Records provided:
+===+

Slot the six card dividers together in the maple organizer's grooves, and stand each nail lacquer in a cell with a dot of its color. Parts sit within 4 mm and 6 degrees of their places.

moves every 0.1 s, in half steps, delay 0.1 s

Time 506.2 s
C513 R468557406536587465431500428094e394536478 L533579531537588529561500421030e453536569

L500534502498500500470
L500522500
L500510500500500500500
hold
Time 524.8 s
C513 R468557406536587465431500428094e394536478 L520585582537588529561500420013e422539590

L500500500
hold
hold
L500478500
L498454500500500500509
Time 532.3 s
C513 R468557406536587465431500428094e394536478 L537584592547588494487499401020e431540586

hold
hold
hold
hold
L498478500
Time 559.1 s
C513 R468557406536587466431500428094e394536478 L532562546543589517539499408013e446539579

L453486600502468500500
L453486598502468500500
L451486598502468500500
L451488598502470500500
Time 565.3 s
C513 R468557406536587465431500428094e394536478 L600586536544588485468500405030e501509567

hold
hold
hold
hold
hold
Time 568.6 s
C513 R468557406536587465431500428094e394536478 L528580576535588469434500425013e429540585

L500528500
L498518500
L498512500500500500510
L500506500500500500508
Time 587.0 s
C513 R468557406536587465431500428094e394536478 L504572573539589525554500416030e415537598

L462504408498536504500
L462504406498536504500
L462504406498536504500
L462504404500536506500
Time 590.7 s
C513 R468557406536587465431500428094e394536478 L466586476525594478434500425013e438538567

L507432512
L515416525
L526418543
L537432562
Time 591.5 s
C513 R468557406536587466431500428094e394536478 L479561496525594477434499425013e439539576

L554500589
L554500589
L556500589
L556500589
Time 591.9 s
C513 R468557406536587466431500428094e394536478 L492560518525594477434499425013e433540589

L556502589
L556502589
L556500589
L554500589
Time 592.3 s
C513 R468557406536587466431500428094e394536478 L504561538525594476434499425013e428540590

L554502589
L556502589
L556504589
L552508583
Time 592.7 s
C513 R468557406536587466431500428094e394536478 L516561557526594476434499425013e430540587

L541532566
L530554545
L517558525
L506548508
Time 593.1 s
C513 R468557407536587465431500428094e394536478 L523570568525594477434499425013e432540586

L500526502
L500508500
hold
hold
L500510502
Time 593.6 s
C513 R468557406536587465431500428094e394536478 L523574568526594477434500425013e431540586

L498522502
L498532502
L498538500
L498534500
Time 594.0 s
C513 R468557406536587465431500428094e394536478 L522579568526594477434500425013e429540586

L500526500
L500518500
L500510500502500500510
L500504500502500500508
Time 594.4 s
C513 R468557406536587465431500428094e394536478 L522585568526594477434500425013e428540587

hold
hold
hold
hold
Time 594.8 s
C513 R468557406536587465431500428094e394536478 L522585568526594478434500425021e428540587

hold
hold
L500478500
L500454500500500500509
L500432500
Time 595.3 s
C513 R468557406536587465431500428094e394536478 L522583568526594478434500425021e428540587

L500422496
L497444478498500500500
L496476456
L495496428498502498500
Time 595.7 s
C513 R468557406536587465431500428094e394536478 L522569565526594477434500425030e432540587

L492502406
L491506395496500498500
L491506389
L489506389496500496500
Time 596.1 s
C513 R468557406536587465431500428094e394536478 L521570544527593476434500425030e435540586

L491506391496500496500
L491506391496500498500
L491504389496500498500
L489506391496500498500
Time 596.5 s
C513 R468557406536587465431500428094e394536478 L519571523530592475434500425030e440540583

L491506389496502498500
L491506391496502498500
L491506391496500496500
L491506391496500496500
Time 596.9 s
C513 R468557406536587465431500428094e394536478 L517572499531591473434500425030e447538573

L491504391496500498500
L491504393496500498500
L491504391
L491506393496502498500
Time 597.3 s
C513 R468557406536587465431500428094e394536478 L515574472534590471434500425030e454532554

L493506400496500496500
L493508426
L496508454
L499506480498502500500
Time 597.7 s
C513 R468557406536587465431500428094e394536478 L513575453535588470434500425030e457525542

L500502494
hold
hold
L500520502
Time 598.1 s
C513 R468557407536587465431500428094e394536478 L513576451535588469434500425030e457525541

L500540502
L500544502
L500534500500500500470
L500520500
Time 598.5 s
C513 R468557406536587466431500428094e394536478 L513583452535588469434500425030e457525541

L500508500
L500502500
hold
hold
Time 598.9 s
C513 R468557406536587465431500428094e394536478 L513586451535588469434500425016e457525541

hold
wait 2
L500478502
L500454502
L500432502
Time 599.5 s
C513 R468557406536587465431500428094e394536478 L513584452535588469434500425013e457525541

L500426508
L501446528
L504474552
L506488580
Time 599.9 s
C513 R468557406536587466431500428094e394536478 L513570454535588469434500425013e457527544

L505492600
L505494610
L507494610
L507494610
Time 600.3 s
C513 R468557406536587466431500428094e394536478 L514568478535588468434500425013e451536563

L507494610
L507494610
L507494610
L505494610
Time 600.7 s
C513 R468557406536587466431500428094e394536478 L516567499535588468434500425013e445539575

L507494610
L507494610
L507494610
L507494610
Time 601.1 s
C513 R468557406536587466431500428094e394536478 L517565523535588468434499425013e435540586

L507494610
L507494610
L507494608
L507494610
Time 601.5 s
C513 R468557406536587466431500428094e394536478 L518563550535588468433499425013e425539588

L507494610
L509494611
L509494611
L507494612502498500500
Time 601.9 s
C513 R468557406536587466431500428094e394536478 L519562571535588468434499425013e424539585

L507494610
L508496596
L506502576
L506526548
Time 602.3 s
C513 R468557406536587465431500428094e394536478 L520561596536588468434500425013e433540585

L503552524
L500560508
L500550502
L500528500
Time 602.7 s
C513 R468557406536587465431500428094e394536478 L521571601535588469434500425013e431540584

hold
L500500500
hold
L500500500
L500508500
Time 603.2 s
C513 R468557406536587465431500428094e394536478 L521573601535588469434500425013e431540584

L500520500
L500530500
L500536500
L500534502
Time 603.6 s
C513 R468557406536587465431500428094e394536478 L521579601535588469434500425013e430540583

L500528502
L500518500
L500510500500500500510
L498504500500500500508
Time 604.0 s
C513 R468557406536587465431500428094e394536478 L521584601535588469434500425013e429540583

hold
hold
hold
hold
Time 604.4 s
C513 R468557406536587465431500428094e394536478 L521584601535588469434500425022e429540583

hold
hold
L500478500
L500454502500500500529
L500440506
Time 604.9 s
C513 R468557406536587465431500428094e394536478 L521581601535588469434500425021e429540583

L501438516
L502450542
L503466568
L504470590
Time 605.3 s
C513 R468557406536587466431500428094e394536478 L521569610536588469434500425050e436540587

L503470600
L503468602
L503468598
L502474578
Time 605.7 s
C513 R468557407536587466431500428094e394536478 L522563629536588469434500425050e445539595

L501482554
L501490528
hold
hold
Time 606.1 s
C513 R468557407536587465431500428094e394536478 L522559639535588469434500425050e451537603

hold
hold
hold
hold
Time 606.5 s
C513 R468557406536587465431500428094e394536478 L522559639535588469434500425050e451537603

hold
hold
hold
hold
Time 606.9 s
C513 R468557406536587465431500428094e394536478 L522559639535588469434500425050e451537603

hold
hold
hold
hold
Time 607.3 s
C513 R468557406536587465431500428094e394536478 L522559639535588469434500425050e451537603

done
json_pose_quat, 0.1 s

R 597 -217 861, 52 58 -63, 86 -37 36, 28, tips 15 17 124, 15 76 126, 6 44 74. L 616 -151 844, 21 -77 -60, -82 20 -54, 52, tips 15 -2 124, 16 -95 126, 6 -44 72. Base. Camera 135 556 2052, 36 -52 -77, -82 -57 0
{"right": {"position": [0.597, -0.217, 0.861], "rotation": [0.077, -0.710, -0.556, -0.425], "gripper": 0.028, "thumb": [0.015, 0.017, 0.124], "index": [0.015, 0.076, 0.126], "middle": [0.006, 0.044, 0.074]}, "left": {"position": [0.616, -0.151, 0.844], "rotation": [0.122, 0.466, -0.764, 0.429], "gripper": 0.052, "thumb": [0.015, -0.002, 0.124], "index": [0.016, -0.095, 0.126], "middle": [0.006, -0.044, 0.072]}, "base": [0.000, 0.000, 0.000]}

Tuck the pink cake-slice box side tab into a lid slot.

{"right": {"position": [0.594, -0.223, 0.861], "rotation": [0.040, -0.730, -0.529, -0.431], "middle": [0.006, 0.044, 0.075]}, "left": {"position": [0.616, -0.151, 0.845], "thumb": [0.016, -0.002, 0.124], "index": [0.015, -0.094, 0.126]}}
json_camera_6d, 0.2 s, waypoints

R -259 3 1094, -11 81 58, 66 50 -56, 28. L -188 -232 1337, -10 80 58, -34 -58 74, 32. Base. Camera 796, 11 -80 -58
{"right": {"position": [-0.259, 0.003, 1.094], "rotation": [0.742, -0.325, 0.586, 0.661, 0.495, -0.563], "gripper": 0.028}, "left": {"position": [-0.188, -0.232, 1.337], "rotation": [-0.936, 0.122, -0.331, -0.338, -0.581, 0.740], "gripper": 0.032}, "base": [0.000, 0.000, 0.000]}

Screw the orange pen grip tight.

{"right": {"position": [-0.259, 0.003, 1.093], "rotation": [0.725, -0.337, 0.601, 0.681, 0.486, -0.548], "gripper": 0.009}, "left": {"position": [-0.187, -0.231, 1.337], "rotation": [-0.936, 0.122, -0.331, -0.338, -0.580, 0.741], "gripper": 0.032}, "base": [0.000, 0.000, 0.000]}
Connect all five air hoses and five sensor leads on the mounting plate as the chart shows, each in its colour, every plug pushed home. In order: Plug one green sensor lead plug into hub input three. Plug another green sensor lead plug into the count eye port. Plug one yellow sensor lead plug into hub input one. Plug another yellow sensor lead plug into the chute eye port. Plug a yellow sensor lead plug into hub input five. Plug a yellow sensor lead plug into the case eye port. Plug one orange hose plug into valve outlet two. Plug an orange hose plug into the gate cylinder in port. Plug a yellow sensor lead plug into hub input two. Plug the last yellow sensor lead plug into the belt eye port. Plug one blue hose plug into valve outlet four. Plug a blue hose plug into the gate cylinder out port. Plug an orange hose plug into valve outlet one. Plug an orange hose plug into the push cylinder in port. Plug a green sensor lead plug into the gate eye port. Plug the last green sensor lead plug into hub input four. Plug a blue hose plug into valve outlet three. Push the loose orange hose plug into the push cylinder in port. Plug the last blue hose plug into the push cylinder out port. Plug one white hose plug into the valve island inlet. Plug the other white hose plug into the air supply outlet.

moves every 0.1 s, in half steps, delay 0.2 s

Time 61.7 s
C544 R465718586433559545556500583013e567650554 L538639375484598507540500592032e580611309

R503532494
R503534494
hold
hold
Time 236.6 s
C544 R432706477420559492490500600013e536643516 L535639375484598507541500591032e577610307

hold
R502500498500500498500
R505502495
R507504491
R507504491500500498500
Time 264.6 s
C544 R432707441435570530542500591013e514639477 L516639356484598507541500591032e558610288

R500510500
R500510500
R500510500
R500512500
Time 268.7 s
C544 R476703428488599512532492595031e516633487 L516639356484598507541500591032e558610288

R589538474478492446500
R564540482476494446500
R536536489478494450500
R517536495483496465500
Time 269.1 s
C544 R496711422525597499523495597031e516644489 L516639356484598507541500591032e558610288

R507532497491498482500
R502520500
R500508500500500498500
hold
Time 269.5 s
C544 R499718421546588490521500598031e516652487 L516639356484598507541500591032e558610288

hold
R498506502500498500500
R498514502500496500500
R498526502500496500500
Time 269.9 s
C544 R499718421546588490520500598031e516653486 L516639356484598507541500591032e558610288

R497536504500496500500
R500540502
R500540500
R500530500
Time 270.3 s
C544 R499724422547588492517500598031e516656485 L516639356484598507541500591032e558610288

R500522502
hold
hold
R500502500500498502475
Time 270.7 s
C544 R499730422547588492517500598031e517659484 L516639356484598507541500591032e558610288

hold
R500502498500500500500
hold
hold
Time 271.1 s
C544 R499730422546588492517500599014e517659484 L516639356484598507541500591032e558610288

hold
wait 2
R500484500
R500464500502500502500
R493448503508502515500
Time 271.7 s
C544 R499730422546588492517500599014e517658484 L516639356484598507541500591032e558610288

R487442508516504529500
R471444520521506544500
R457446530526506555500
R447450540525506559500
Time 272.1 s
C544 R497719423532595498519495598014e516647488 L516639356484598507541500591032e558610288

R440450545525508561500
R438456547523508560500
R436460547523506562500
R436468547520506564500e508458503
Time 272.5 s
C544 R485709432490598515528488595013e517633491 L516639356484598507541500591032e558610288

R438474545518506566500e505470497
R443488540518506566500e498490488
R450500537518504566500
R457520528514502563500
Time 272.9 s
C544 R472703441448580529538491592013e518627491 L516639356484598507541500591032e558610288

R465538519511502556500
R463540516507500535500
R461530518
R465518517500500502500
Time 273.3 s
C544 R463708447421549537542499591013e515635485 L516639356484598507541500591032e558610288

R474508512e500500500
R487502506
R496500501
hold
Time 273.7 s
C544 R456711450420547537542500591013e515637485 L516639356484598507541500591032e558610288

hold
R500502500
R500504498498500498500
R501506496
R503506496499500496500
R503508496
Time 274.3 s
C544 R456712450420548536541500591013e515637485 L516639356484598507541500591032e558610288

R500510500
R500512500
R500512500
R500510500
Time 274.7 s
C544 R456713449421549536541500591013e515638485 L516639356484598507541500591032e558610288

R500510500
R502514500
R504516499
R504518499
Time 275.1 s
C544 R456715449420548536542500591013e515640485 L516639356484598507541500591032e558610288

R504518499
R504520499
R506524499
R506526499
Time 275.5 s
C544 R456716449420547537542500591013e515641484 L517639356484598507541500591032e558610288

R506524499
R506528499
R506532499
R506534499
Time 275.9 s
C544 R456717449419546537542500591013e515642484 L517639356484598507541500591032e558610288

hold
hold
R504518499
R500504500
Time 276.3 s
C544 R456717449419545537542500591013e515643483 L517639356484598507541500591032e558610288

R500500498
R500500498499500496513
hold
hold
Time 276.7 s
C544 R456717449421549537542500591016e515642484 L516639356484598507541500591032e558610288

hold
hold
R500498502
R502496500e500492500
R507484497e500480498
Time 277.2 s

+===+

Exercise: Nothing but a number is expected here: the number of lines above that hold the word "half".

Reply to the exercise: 2